The two men had never met in person, but this time they established a contact that led to the engagement of Bonneville for this year’s concert.

“And I’m thrilled,” he said. “Obviously, the choir’s work is world famous. This particular concert has been on my radar for a long time, but to actually take part … is not only a great honor but an overwhelming experience.”

“Stepping on the stage of the 21,000-seat Conference Center arena is overwhelming but, at the same time, feels like home,” he said. “And I think that’s what the expression of this concert is all about: creating an atmosphere that is both huge in scale but is intimate in content.”

Hugh Bonneville and Sutton Foster discuss the Mormon Tabernacle Choir Christmas concert at the Conference Center in Salt Lake City on Friday, December 15, 2017. Photo by Laura Seitz, Deseret News.

For musical director Mack Wilberg, securing Foster and Bonneville for the concert is as thrilling as it is for the two artists to perform in it.

“I’m not one who attends a lot of Broadway, but I was in New York several years ago, and my wife wanted to go see Thoroughly Modern Millie, and I said, ‘Well, OK, I’ll go along,’” Wilberg recounted. “I was totally captivated and delighted by that production, and particularly by Sutton Foster, whom I didn’t know at that time, but I have since followed her. And so, when her name several years ago was mentioned, I said, ‘Absolutely!’”

Wilberg added, “I haven’t told Hugh this, but I was in London three or four years ago at Christmastime and walked past Royal Albert Hall and saw there was a Christmas concert that evening.”

On a whim, Wilberg attended the concert, in which Bonneville was doing a short Christmas reading with the orchestra.

“I remember sitting in the audience and thinking, ‘Ah, wouldn’t that be great if. … But that’ll probably never happen.’ And here we are today.
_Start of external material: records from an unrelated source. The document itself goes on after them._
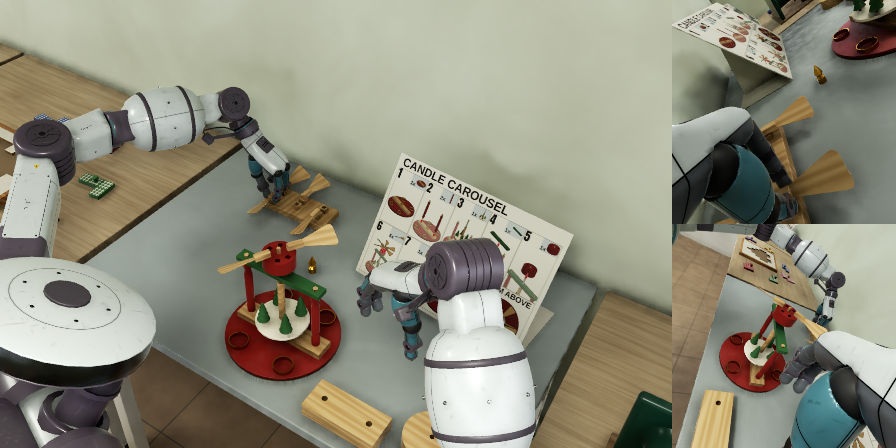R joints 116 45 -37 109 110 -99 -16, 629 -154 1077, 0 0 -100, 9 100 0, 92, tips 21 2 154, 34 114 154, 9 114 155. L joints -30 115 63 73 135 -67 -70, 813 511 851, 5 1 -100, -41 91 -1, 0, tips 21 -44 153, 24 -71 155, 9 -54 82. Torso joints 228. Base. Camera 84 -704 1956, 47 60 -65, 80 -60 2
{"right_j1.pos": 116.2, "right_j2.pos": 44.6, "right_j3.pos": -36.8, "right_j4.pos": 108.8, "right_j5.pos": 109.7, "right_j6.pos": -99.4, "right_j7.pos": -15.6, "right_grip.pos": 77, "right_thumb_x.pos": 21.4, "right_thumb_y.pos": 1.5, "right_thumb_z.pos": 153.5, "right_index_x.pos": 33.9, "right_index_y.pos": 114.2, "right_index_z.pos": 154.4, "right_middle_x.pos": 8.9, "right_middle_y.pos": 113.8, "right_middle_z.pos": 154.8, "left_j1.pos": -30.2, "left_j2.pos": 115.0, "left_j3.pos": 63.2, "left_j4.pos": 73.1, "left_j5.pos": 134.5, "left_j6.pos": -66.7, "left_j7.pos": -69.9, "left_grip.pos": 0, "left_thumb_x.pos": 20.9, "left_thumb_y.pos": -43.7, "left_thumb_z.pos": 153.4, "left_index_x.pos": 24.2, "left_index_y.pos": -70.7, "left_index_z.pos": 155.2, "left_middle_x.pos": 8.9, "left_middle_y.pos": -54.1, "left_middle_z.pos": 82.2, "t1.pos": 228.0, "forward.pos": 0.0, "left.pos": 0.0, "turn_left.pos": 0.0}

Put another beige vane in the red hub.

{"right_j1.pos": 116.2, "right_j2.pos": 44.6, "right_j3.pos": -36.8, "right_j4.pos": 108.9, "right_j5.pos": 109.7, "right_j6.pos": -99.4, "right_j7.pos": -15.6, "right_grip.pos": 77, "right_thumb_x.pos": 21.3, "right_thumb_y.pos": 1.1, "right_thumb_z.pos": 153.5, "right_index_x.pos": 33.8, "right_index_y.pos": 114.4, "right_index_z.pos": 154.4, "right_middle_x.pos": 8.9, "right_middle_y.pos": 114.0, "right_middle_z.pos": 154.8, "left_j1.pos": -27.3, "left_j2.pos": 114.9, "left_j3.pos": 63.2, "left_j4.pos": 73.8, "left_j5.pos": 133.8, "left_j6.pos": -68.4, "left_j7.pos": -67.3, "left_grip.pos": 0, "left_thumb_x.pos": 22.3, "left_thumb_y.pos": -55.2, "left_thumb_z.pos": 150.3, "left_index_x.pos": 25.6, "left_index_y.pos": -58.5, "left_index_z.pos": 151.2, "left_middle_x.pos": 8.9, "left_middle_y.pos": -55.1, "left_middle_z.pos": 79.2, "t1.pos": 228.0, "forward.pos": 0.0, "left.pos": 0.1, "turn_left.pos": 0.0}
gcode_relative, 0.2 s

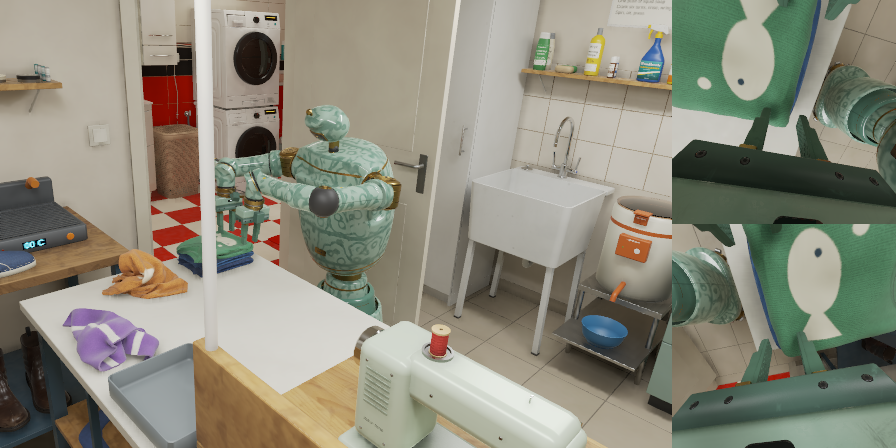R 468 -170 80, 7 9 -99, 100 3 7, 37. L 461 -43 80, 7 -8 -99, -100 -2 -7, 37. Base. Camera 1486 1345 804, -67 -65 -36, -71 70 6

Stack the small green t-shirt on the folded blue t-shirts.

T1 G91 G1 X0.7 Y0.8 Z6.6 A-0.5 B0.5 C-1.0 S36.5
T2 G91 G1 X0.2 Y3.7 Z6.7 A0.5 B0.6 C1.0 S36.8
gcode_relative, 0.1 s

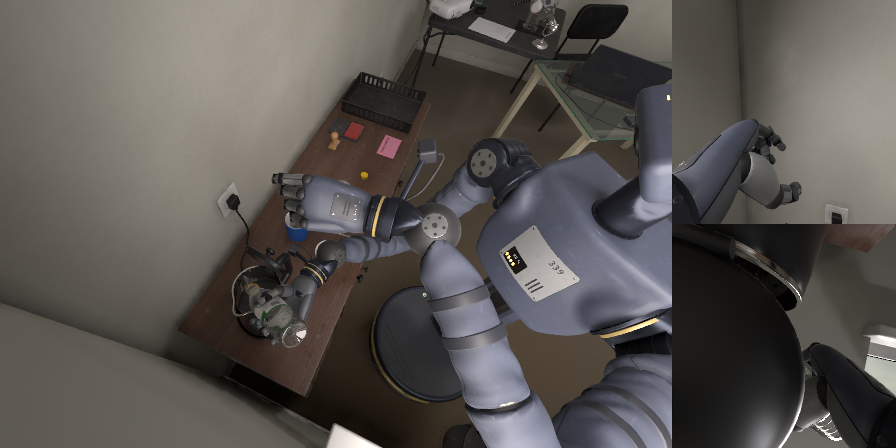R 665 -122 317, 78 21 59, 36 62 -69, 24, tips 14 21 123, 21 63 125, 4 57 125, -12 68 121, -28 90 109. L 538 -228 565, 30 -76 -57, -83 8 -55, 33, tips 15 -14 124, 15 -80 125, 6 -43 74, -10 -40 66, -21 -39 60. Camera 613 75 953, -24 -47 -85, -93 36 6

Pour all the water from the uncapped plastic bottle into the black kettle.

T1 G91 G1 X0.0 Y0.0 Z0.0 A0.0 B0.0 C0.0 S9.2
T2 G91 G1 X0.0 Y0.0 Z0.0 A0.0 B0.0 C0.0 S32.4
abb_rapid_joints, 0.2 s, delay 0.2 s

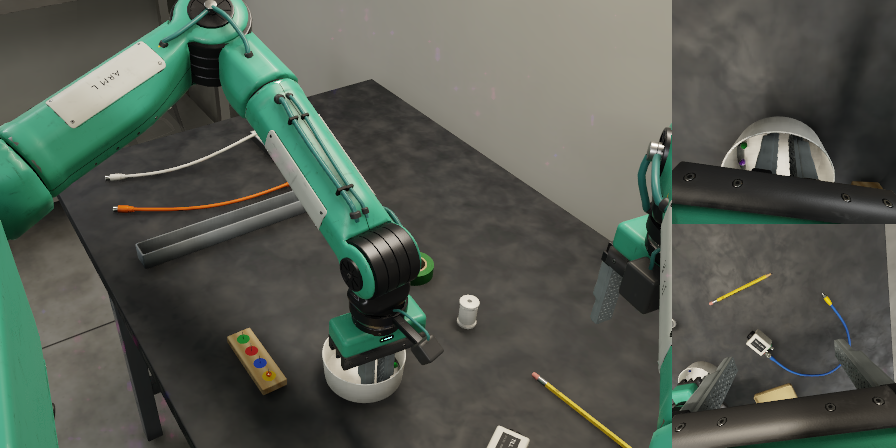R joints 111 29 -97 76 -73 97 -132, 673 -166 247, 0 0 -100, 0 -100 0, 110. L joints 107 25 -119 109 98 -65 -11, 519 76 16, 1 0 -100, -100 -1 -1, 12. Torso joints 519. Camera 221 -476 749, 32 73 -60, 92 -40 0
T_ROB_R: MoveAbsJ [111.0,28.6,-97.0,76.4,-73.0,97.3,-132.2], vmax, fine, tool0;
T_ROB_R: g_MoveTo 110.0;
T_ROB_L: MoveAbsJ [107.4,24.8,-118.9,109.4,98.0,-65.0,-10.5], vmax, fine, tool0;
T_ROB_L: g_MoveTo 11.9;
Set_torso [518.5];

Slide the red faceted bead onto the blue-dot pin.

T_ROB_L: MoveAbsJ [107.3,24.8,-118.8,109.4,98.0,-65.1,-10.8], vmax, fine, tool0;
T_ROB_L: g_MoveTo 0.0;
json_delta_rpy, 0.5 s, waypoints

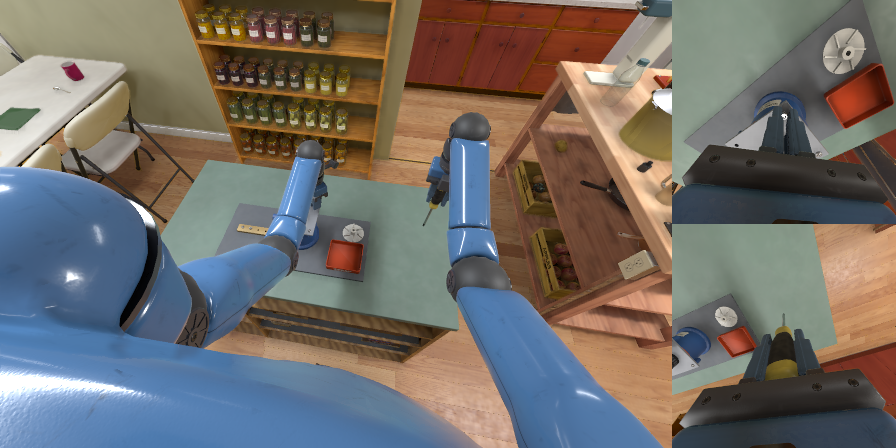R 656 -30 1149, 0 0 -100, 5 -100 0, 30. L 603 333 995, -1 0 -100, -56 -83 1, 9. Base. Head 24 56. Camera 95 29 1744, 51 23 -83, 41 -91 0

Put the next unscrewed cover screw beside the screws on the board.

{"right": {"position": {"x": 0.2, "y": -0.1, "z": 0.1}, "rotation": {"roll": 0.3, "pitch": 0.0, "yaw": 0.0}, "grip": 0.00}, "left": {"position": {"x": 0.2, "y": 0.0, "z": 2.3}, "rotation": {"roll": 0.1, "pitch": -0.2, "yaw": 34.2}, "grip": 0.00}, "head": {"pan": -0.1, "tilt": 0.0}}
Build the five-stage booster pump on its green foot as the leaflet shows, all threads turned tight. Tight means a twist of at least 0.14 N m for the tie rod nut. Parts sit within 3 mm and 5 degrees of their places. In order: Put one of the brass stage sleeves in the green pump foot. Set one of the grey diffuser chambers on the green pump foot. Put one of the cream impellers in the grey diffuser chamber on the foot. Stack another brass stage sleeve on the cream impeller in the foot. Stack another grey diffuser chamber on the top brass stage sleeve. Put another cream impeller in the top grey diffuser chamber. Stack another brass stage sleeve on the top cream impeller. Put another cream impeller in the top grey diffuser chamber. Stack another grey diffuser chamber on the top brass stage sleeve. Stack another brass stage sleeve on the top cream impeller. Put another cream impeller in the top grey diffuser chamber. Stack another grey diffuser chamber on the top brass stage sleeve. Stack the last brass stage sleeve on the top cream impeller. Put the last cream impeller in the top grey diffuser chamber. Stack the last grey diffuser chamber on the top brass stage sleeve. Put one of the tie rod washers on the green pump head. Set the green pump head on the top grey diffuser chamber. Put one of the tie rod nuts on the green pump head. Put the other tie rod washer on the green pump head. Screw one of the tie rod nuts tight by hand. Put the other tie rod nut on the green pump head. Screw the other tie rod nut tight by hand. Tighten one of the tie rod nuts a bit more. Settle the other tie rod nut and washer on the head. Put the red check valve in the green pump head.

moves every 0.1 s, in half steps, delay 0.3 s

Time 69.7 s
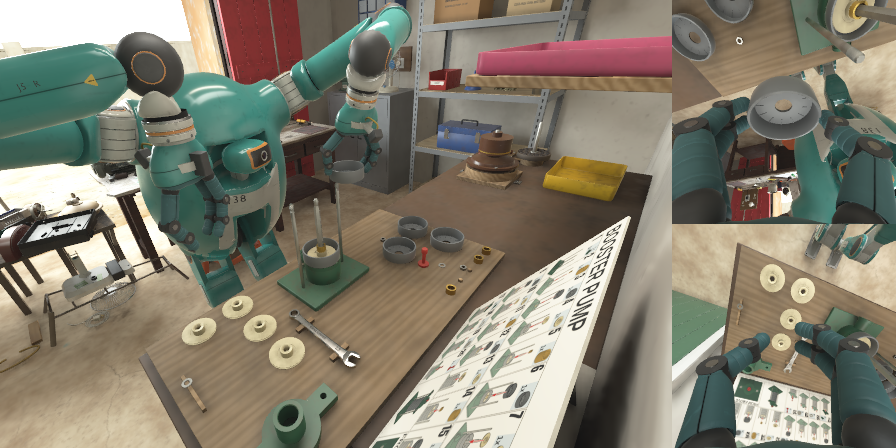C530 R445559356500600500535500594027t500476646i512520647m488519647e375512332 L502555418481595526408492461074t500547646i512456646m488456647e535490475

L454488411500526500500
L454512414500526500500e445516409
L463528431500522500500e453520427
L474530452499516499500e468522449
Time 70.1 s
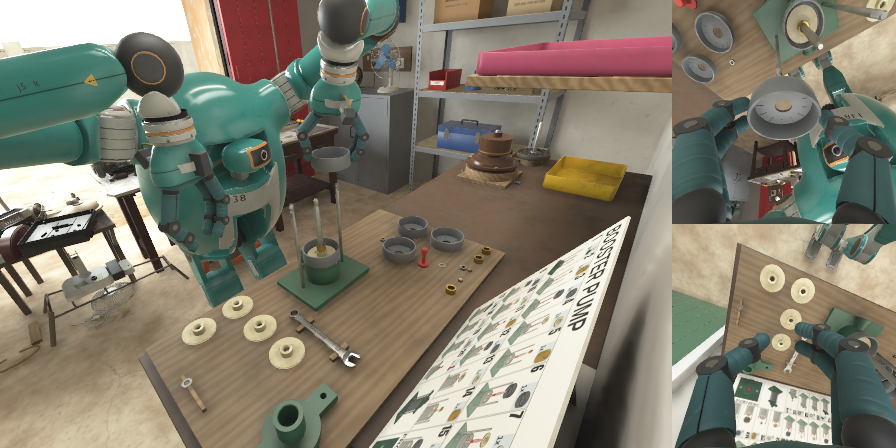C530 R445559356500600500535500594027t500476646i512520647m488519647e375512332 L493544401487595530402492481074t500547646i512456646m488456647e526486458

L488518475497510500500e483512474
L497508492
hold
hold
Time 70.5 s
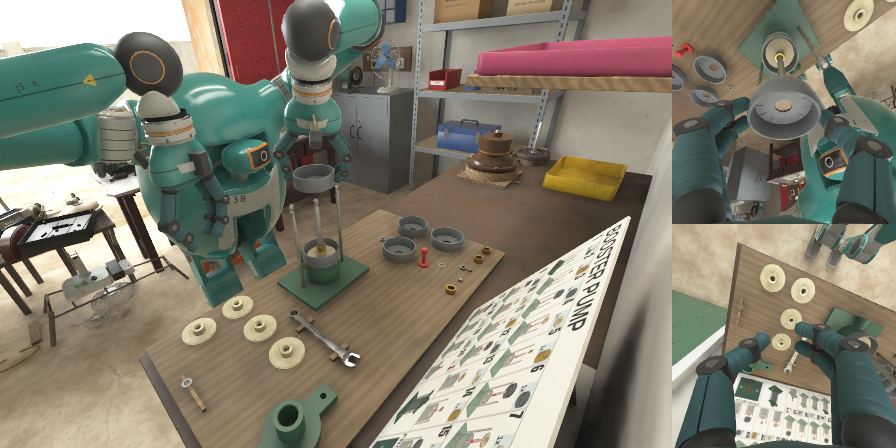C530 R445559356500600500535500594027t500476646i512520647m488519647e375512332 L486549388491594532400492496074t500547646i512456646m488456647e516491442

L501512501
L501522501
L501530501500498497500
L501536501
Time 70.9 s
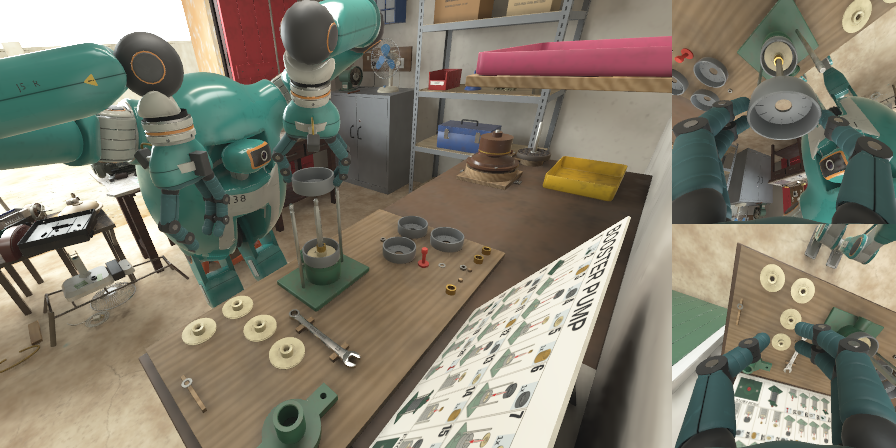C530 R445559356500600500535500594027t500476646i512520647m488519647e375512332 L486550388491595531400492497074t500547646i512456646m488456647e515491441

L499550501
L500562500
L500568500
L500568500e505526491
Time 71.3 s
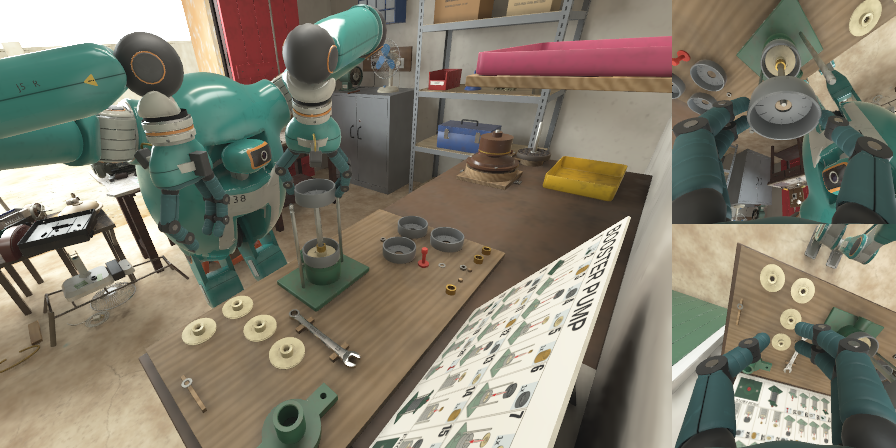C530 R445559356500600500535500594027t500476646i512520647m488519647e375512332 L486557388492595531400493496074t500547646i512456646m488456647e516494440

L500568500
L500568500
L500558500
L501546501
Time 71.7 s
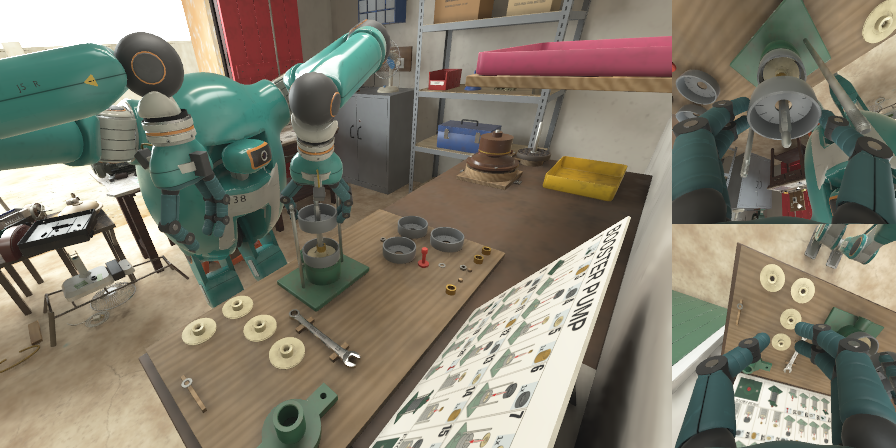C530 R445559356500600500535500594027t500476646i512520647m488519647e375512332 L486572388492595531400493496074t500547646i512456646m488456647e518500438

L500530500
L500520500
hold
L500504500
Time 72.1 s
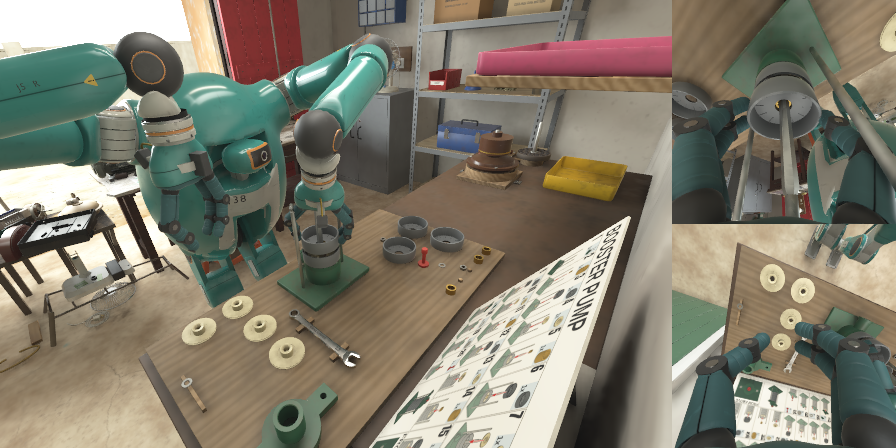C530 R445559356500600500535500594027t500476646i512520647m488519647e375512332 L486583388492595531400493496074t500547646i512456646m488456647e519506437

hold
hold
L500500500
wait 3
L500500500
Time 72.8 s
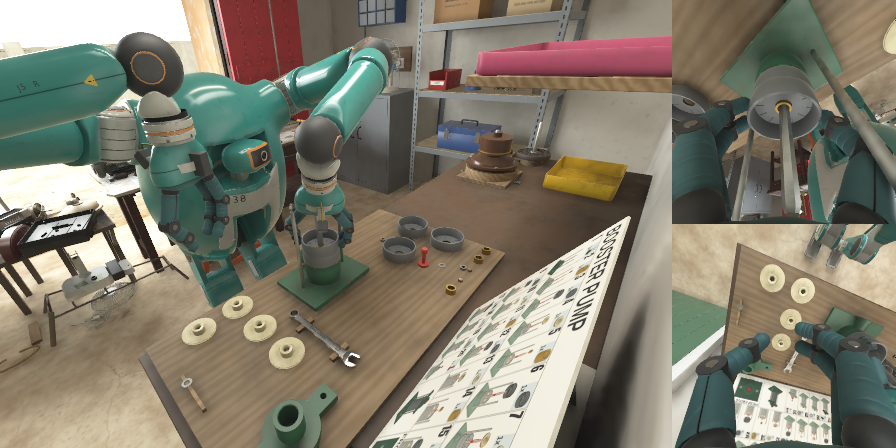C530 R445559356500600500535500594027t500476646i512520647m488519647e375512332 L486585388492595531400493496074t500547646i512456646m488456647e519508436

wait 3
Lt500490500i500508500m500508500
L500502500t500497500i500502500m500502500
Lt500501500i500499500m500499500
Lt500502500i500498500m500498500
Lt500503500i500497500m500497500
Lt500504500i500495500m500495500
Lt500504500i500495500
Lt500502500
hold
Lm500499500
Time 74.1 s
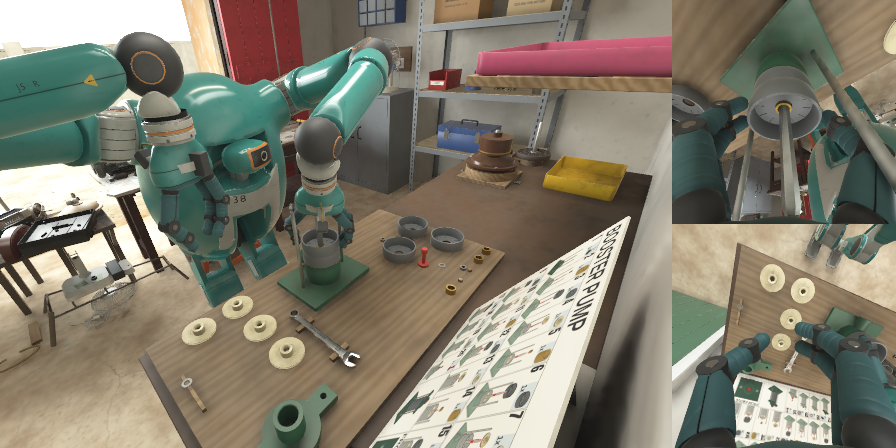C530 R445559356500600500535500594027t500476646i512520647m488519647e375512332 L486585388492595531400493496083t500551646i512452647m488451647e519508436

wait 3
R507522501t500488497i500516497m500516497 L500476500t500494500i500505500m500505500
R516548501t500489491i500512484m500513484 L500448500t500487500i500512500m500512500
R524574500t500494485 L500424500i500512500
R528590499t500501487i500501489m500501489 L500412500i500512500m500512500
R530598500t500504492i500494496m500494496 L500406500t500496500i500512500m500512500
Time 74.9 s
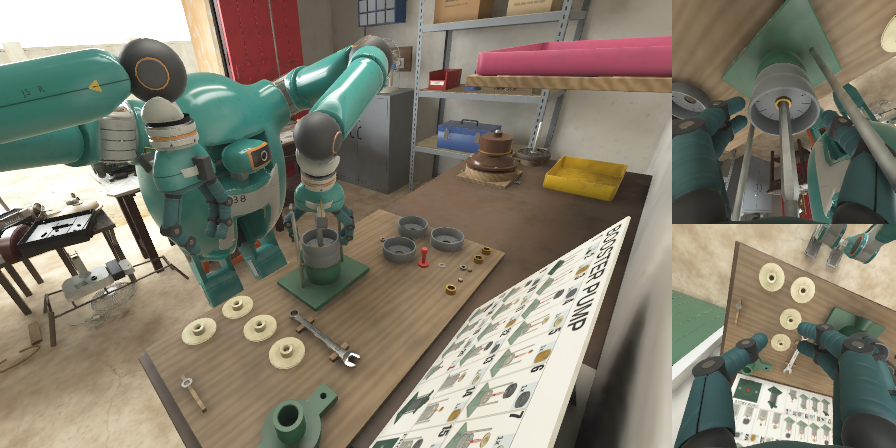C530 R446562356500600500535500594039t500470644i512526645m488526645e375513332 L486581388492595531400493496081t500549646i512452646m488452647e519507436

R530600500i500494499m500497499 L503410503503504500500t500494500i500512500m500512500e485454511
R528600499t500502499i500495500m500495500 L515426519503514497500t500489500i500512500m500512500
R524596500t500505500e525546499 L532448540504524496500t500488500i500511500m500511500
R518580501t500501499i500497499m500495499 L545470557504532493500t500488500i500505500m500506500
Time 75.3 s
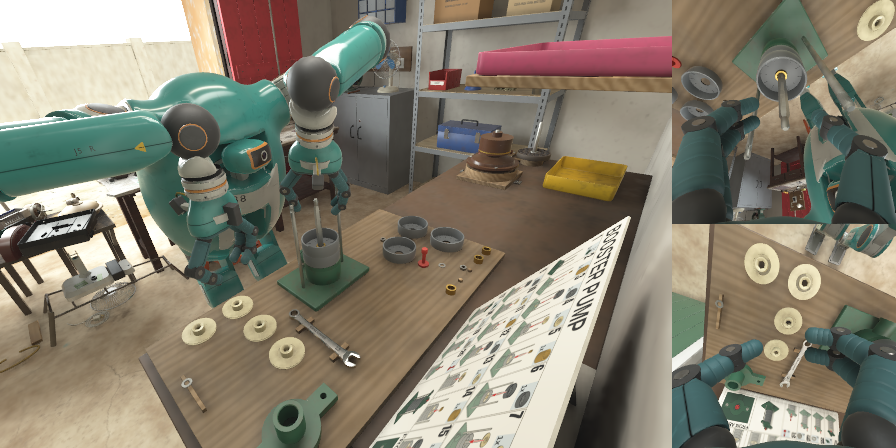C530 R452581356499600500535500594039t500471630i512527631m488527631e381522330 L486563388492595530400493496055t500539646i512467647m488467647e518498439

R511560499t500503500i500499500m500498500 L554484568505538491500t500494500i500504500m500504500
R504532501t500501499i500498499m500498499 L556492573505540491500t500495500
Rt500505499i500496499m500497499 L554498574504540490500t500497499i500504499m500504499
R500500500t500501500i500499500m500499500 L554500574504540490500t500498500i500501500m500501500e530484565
Having both of these artists with us is just really a dream come true.”

Ron Jarrett, president of the Mormon Tabernacle Choir; Hugh Bonneville; Sutton Foster; and Mack Wilberg, music director of the Mormon Tabernacle Choir, discuss the Mormon Tabernacle Choir Christmas concert at the Conference Center in Salt Lake City on Friday, December 15, 2017. Photo by Laura Seitz, Deseret News.

Wilberg was asked at the news conference about a new innovation in this year’s concert, his directing the audience in the singing of “Jingle Bells.”

He mentioned the choir being in the Conference Center twice a year for the Church’s general conference, during which the hall is full and the congregation in the middle of the meeting sings a hymn together.

“It can be a bit of a train wreck in terms of being together,” he said. Thus, he has always been hesitant to try an audience sing-along during the concert but felt “if we presented it a certain sort of way and had the opportunity to tell the audience, ‘You really have to listen with your eyes and not with your ears, and watch carefully,’ that maybe we can pull this off.”

The result Thursday evening was “surprisingly good,” he said. “We’ll see what the future brings as far as that sort of event in a concert, but we’re delighted that it went well and was received so well.”

Choir president Ron Jarrett responded to a question about the annual free concert being a gift to the community from the Church. He traced its beginning as an annual event in the Salt Lake Tabernacle for Church employees.

“And then it expanded, and in 2000, when we were able to enter this beautiful facility, we began the tradition of opening it up to many, many more people. Tickets became a commodity, and it has become a sought-after family tradition.”

Wilberg recalled that Church President Gordon B. Hinckley said the facility should be used not only for important Church meetings but for other things that would edify the community and, hopefully, the nation.

“I think that what we do here is part of the vision,” Wilberg said.

The concert is recorded each year for distribution the following year on DVD and for broadcast over PBS. This year’s concert is being recorded for presentation next year by BYUtv in Provo and PBS member station WGBH in Boston.